Re: 2017 IIHF World Junior Championship
Posted: Wed Dec 28, 2016 8:48 am
by ClassicSwarley
I'm quite surprised by Finland's results, not so much about Latvia's, but it's a disappointing result nonetheless. Hope we can win the game against Slovakia..
Re: 2017 IIHF World Junior Championship
Posted: Wed Dec 28, 2016 9:01 am
by Alessandro
nino33 wrote:
Latvia loses 9-1 to Russia
What's surprising?
Re: 2017 IIHF World Junior Championship
Posted: Wed Dec 28, 2016 9:16 am
by nino33
Alessandro wrote:
nino33 wrote:
Latvia loses 9-1 to Russia
What's surprising?
Nothing; as I noted in my post, I think 6 teams would be good, and personally would prefer that hockey would stop including so many teams in the "best of the best" international competitions (especially as it could allow "better/fairer" competition, where the elite teams would all play each other in the round robin)
Re: 2017 IIHF World Junior Championship
Posted: Wed Dec 28, 2016 10:06 am
by Manimal
I agree with you Nino that the championship would be more entertaining that way but the lower teams need to have the opportunity to be included.
For their hockey to improve they need to match up with better nations. That way they will see what they need to work on to get better.
Re: 2017 IIHF World Junior Championship
Posted: Wed Dec 28, 2016 10:55 am
by Alessandro
Manimal wrote:I agree with you Nino that the championship would be more entertaining that way but the lower teams need to have the opportunity to be included.
For their hockey to improve they need to match up with better nations. That way they will see what they need to work on to get better.
I agree.
Re: 2017 IIHF World Junior Championship
Posted: Wed Dec 28, 2016 1:36 pm
by CeeBee
Manimal wrote:I agree with you Nino that the championship would be more entertaining that way but the lower teams need to have the opportunity to be included.
For their hockey to improve they need to match up with better nations. That way they will see what they need to work on to get better.

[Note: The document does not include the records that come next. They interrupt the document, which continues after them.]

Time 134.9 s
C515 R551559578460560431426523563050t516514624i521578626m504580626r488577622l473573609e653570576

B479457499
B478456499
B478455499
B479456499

I agree as well. Loved seeing the Swiss upset and the Danes too.... What the heck is Finland doing though? Jeepers
Re: 2017 IIHF World Junior Championship
Posted: Wed Dec 28, 2016 3:42 pm
by Primis
I don't know what Team USA is doing anymore at any level. The WJC team has started making the same dumb, indefensible decisions the senior team makes. I mean, leaving DeBrincat off the roster? Seriously? After the omissions last year? Apparently very little was learned from it...
Re: 2017 IIHF World Junior Championship
Posted: Wed Dec 28, 2016 6:13 pm
by nino33
Manimal wrote:I agree with you Nino that the championship would be more entertaining that way but the lower teams need to have the opportunity to be included.

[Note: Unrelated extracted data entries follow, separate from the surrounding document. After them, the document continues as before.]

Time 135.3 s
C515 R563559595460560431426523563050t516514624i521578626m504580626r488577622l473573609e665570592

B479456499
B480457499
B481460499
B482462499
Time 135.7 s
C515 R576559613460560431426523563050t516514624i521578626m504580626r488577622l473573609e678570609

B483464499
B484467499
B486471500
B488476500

For their hockey to improve they need to match up with better nations. That way they will see what they need to work on to get better.

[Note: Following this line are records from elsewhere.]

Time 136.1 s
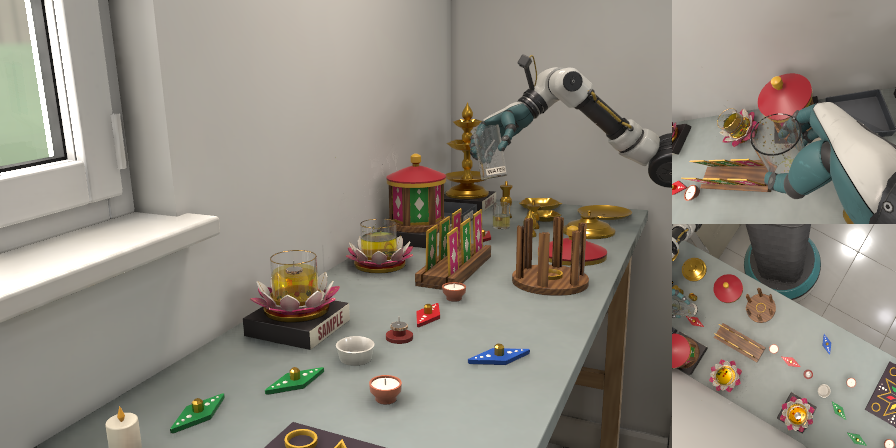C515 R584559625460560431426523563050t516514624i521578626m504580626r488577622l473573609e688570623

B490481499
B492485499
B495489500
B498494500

IMO they don't need to learn how they match up in the actual few elite tournaments (they can get beat in exhibitions just as easily! and win their "gold medal" with an upset that is ultimately meaningless that way...like the recent victory by the Danes)
They can still add a single "lower team" to Canada, Finland, Sweden, Russia and the US and have a real round robin.....the problem (for me) is how nowadays adding more than one requires "group games" and teams no longer play against every other team (never used to be that way, as I note below); the issue to me is not "entertainment" but the validity of a tournament actually being a "best on best" elite tournament
I don't think there's any more teams in the top tier of hockey now than there was 40-50 years ago (there may actually be fewer!)
The start of "best on best" international hockey was the 1976 Canada Cup & it seems to me the top tier teams is still essentially the same now; Finland and the US are a little better, the Czechs/Slovaks not as good and probably joined by the Swiss (which is why I don't see the Swiss beating the Czechs recently as much of an upset)
I'd really like to see the Olympics/World Cup, the World Championships, and the World Junior Championships all ensure that the initial stage is a round robin where every team plays every other team; that was what it was like for the Olympics/World Championships back in the 70s and you got HUGE upsets like Poland beating Russia in the 1976 Worlds (but now they play fewer games, making "luck" a much bigger factor)
Re: 2017 IIHF World Junior Championship
Posted: Sat Dec 31, 2016 7:04 am
by CJ
Our (Finland) head coach just got fired in the middle of the tournament when it was confirmed we'll be last in our group.
Re: 2017 IIHF World Junior Championship
Posted: Sat Dec 31, 2016 10:22 am
by philou21
Things are going well for you.
Re: 2017 IIHF World Junior Championship
Posted: Tue Jan 03, 2017 3:07 pm
by A9L3E
Beating Latvia in the first relegation match is the true highlight of Finland's ice hockey history.
Re: 2017 IIHF World Junior Championship
Posted: Tue Jan 03, 2017 4:33 pm
by ClassicSwarley
A9L3E wrote:Beating Latvia in the first relegation match is the true highlight of Finland's ice hockey history.
And only by one goal..
Re: 2017 IIHF World Junior Championship
Posted: Tue Jan 03, 2017 5:00 pm
by Primis
I'll admit this: relegation and promotion is incredibly strange for a U20 tourney. I mean, the turnover is so great from year to year that I don't know that what a country does in one tourney means anything at all the next.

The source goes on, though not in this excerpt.